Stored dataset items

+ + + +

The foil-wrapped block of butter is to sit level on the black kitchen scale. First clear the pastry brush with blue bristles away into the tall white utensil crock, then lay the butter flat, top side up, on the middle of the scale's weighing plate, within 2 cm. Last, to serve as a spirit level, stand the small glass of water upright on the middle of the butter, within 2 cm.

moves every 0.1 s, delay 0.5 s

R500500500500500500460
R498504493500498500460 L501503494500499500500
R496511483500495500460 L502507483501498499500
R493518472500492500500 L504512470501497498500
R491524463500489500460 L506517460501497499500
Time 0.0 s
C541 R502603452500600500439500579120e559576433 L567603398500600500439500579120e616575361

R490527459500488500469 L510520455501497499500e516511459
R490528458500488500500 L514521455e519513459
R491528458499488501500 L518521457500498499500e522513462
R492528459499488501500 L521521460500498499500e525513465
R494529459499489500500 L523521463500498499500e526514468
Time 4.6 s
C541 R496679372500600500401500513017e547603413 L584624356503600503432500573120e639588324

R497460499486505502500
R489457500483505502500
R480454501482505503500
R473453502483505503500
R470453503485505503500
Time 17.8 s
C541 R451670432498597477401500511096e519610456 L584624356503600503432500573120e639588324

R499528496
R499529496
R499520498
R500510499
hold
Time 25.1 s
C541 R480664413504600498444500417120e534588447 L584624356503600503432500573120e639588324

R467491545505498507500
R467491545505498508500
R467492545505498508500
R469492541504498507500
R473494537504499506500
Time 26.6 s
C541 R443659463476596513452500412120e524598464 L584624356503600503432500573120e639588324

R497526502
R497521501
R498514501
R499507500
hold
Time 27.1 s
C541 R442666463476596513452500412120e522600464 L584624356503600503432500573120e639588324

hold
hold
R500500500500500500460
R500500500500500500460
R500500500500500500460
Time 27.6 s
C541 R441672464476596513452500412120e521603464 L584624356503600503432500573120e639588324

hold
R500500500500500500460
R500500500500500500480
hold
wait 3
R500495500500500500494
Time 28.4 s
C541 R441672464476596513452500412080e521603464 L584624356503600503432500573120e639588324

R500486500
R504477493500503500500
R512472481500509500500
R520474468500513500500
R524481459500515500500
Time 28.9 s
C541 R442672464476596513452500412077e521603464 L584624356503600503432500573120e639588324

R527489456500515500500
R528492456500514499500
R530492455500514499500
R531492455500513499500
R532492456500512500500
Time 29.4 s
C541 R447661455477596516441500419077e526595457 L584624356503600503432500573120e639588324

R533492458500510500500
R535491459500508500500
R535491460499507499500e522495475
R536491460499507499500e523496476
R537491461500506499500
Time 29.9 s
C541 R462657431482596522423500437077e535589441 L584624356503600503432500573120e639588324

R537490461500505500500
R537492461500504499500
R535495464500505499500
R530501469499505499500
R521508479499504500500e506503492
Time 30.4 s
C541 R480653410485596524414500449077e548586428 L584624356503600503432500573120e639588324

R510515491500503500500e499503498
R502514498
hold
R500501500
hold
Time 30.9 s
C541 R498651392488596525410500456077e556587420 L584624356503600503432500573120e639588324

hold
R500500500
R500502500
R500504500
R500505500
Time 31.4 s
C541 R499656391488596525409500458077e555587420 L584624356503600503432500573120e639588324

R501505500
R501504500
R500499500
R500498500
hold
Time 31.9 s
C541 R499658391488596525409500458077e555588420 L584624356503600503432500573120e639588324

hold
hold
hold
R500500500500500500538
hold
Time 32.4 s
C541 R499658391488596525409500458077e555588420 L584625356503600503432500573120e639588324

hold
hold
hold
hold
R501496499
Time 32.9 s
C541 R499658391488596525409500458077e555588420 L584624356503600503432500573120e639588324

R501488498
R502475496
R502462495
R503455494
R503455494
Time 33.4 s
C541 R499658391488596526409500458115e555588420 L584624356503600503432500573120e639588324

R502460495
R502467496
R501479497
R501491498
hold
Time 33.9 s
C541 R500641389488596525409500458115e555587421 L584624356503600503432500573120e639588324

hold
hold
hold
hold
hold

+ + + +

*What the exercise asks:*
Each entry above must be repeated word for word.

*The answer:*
The foil-wrapped block of butter is to sit level on the black kitchen scale. First clear the pastry brush with blue bristles away into the tall white utensil crock, then lay the butter flat, top side up, on the middle of the scale's weighing plate, within 2 cm. Last, to serve as a spirit level, stand the small glass of water upright on the middle of the butter, within 2 cm.

moves every 0.1 s, delay 0.5 s

R500500500500500500460
R498504493500498500460 L501503494500499500500
R496511483500495500460 L502507483501498499500
R493518472500492500500 L504512470501497498500
R491524463500489500460 L506517460501497499500
Time 0.0 s
C541 R502603452500600500439500579120e559576433 L567603398500600500439500579120e616575361

R490527459500488500469 L510520455501497499500e516511459
R490528458500488500500 L514521455e519513459
R491528458499488501500 L518521457500498499500e522513462
R492528459499488501500 L521521460500498499500e525513465
R494529459499489500500 L523521463500498499500e526514468
Time 4.6 s
C541 R496679372500600500401500513017e547603413 L584624356503600503432500573120e639588324

R497460499486505502500
R489457500483505502500
R480454501482505503500
R473453502483505503500
R470453503485505503500
Time 17.8 s
C541 R451670432498597477401500511096e519610456 L584624356503600503432500573120e639588324

R499528496
R499529496
R499520498
R500510499
hold
Time 25.1 s
C541 R480664413504600498444500417120e534588447 L584624356503600503432500573120e639588324

R467491545505498507500
R467491545505498508500
R467492545505498508500
R469492541504498507500
R473494537504499506500
Time 26.6 s
C541 R443659463476596513452500412120e524598464 L584624356503600503432500573120e639588324

R497526502
R497521501
R498514501
R499507500
hold
Time 27.1 s
C541 R442666463476596513452500412120e522600464 L584624356503600503432500573120e639588324

hold
hold
R500500500500500500460
R500500500500500500460
R500500500500500500460
Time 27.6 s
C541 R441672464476596513452500412120e521603464 L584624356503600503432500573120e639588324

hold
R500500500500500500460
R500500500500500500480
hold
wait 3
R500495500500500500494
Time 28.4 s
C541 R441672464476596513452500412080e521603464 L584624356503600503432500573120e639588324

R500486500
R504477493500503500500
R512472481500509500500
R520474468500513500500
R524481459500515500500
Time 28.9 s
C541 R442672464476596513452500412077e521603464 L584624356503600503432500573120e639588324

R527489456500515500500
R528492456500514499500
R530492455500514499500
R531492455500513499500
R532492456500512500500
Time 29.4 s
C541 R447661455477596516441500419077e526595457 L584624356503600503432500573120e639588324

R533492458500510500500
R535491459500508500500
R535491460499507499500e522495475
R536491460499507499500e523496476
R537491461500506499500
Time 29.9 s
C541 R462657431482596522423500437077e535589441 L584624356503600503432500573120e639588324

R537490461500505500500
R537492461500504499500
R535495464500505499500
R530501469499505499500
R521508479499504500500e506503492
Time 30.4 s
C541 R480653410485596524414500449077e548586428 L584624356503600503432500573120e639588324

R510515491500503500500e499503498
R502514498
hold
R500501500
hold
Time 30.9 s
C541 R498651392488596525410500456077e556587420 L584624356503600503432500573120e639588324

hold
R500500500
R500502500
R500504500
R500505500
Time 31.4 s
C541 R499656391488596525409500458077e555587420 L584624356503600503432500573120e639588324

R501505500
R501504500
R500499500
R500498500
hold
Time 31.9 s
C541 R499658391488596525409500458077e555588420 L584624356503600503432500573120e639588324

hold
hold
hold
R500500500500500500538
hold
Time 32.4 s
C541 R499658391488596525409500458077e555588420 L584625356503600503432500573120e639588324

hold
hold
hold
hold
R501496499
Time 32.9 s
C541 R499658391488596525409500458077e555588420 L584624356503600503432500573120e639588324

R501488498
R502475496
R502462495
R503455494
R503455494
Time 33.4 s
C541 R499658391488596526409500458115e555588420 L584624356503600503432500573120e639588324

R502460495
R502467496
R501479497
R501491498
hold
Time 33.9 s
C541 R500641389488596525409500458115e555587421 L584624356503600503432500573120e639588324

hold
hold
hold
hold
hold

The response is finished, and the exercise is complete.